Recall last week’s point that results and other derived files are (or should be) in essence dispensable, because they can be regenerated using the raw data and the scripts.

File limitations

There are some limitations to the types and sizes of files that can be committed with Git:

  • File type: binary (non-text) files, such a Word or Excel files, or compiled software, can be included but can’t be tracked in quite the same way as plain-text files6.
  • Repository size: for performance reasons, it’s best to keep individual repositories under about 1 GB.
  • File size: while you can have them in your Git repo, GitHub will not allow you to upload files >100 MB.

As such, omics data is usually too large to be version-controlled. To make your data available to others, you should use dedicated repositories like the NCBI’s Sequence Read Archive (SRA; we’ll talk more about data sharing later).

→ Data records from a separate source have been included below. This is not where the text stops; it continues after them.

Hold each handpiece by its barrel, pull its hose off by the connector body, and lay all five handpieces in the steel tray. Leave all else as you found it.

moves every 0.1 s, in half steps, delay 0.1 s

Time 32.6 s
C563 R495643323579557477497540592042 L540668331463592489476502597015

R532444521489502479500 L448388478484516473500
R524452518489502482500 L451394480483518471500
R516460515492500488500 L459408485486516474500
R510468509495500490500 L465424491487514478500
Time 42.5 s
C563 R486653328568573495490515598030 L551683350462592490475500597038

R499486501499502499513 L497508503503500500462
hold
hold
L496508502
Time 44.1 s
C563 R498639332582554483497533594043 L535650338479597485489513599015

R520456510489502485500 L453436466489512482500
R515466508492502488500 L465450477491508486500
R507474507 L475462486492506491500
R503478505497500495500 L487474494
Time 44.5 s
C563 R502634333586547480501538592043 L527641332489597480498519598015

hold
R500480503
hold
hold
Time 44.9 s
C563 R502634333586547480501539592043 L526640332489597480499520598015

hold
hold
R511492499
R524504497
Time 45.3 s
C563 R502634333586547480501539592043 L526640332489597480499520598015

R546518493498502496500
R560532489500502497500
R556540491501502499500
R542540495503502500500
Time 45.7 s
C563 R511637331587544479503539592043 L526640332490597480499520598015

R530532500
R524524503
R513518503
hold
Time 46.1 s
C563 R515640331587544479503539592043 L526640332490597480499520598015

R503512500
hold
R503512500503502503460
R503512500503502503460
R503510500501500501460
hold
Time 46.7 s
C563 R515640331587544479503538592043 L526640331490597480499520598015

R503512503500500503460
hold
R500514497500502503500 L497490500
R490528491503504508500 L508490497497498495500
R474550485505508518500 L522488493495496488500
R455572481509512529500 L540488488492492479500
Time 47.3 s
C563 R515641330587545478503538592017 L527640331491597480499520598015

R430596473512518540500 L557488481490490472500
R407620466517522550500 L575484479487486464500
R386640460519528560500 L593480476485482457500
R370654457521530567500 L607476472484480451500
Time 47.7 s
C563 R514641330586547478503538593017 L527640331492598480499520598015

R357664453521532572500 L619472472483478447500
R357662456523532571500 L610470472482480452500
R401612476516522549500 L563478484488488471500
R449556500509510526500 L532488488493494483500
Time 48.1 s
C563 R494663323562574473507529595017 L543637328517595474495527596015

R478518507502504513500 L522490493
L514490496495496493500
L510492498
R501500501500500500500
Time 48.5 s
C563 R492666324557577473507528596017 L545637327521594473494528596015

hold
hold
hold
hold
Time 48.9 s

2.4 User Interfaces for Git

You can work with Git in several different ways — using:

  • The native command-line interface (CLI)
  • Third-party graphical user interfaces (GUIs) such as GitHub Desktop and Git Kraken
  • IDEs/editors with Git integration like RStudio and VS Code.

In this course, we will focus on the CLI because it’s the most universal and powerful interface. But it’s absolutely fine to switch to GUI usage later, which will not be hard if you’ve learned Git basics with the CLI.

Git takes some getting used to, regardless of the interface. Many people have one or more “false starts” with it. I hope that being forced to use it in a course will take you past that!

3 The basic Git workflow

Git commands always start with git followed by a second command/subcommand or “verb”: git add, git commit, etc. Only three commands tend to make up the vast majority of your Git work:

  • git add does two things:
    • Start “tracking” files – needed because files in your dir hierarchy are not automatically included in the repo
    • Mark changed and new files as ready to be committed, which is called “staging” files
  • git commit
    Create a new snapshot of the project by commiting all currently staged files
  • git status
    Get the status of your repo: which files have changed, which new files are present, tips on next steps, etc.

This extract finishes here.